A test application using the Python neural network library Keras, which runs on top of the TensorFlow framework, is provided to check and test GPU utilization.
The intent is to help you to get a quick start on using GPU-accelerated software in your work, with minimal effort on your part.
Create a Server Instance
First you'll want to take care of a few preliminaries covered elsewhere in this wiki:
- Familiarize yourself with the OpenStack web interface
- Create an SSH keypair, or upload your public key
- Create a custom Security Group if you haven't already
Now you're ready to launch a new server instance:
- In the OpenStack web interface Dashboard, navigate to Compute > Instances.
- Click on “Launch Instance”.
- Make selections on the Launch Instance screen:
- Details tab: enter the instance name (your choice).
- Source tab:
- Boot Source = “Image”.
- Among the list of images, choose “gpu-accelerated-centos-2020-08” for Centos 7.8 or “gpu-accelerated-ubuntu-2020-08” for Ubuntu 18.04 LTS by clicking on the ⬆️ button.
- Volume Size: increase as necessary. For reference, the Anaconda distribution alone is 19GB.
- Flavor tab: select instance server configurations. Choose between "c4.t1.m20" (Tesla T4 GPU) and "c14.g1.m60" (Tesla V100 GPU for large jobs). If you need multiple GPUs on one instance, please reach out for special accommodation.
- Networks tab: “public” is a good default.
- Security Groups tab: Click ⬇️ on the “default” group to deselect the default security group. Click ⬆️ to select the custom security group you created above.

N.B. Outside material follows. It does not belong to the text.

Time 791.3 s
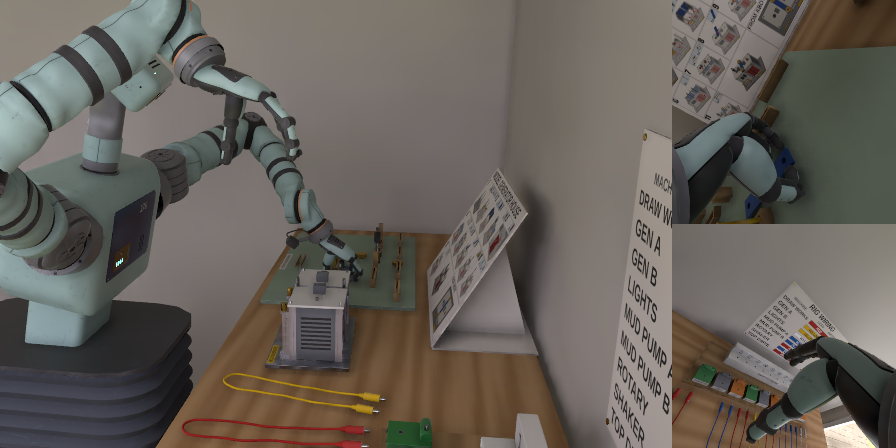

- Key Pair tab: Select the ssh key pair you had created above.
- Other tabs do not require modification.
- Click the "Launch Instance" button to create your server instance.
- Note the IP Address of your newly-created instance.
SSH Login
In a new terminal window, Chrome extension ssh or Putty, SSH into the instance:
- For Ubuntu instance
ssh -i ~/.ssh/id_rsa ubuntu@<IP_Address_from_previous_step>
- For CentOS instance:
ssh -i ~/.ssh/id_rsa centos@<IP_Address_from_previous_step>
This assumes that your matching private key is saved as ~/.ssh/id_rsa
.
CAC Recommends
Monthly security update patching:
- For Ubuntu instance:
sudo apt dist-upgrade
- For CentOS instance:
sudo yum update
Installed Software
CUDA
- Check version with
yum info cuda
(not applicable for Ubuntu) - Check CUDA version currently in use with
nvcc --version
(base) ubuntu@shl1-test1:~$ nvcc --version nvcc: NVIDIA (R) Cuda compiler driver Copyright (c) 2005-2019 NVIDIA Corporation Built on Sun_Jul_28_19:07:16_PDT_2019 Cuda compilation tools, release 10.1, V10.1.243
NVIDIA Driver
- Check version with
dkms status
- Run
sudo yum install dkms
(CentOS) orsudo apt install dkms
if “command not found”
- Run
- Check detection of GPU devices by CUDA via NVIDIA’s drivers:
nvidia-smi
(base) ubuntu@shl1-test1:~$ nvidia-smi Sat Aug 29 01:38:55 2020 +-----------------------------------------------------------------------------+ | NVIDIA-SMI 450.57 Driver Version: 450.57 CUDA Version: 11.0 | |-------------------------------+----------------------+----------------------+ | GPU Name Persistence-M| Bus-Id Disp.A | Volatile Uncorr. ECC | | Fan Temp Perf Pwr:Usage/Cap| Memory-Usage | GPU-Util Compute M. | | | | MIG M. | |===============================+======================+======================| | 0 Tesla T4 Off | 00000000:00:05.0 Off | 0 | | N/A 41C P0 27W / 70W | 0MiB / 15109MiB | 6% Default | | | | N/A | +-------------------------------+----------------------+----------------------+ +-----------------------------------------------------------------------------+ | Processes: | | GPU GI CI PID Type Process name GPU Memory | | ID ID Usage | |=============================================================================| | No running processes found | +-----------------------------------------------------------------------------+
Note that the CUDA version displayed on top right of this output is not necessarily the CUDA version currently in use.
Anaconda
- Check overarching Anaconda version with
conda list anaconda$
- Check “conda” package manager version with
conda -V
- Check list of packages installed with
conda list
- If desired, update to latest version with
conda update --all
- For environment information, such as base paths or Python platform versioning, use
conda info
- An Anaconda environment should already be activated upon startup, indicated by
base
preceding each command line prompt.
(base) ubuntu@shl1-test1:~$
This “base” environment applies specific settings to your shell for the choice of a Python interpreter and its associated modules and libraries.
Use which python
for identifying the environment’s Python location; python -V
for Python version.
Docker
- To start docker using docker:
sudo usermod -aG docker $(whoami) sudo service docker start
- To view existing images pulled onto this instance,
docker images
- To view existing containers, both running and exited,
docker ps -a
- To enter terminal of a running container,
docker exec -it <Container Name or Container ID> bash
- To restart an exited container (starts from latest first),
docker start `docker ps -q -l`
- To exit container Terminal without exiting or killing the container, press CTRL+p then CTRL+q.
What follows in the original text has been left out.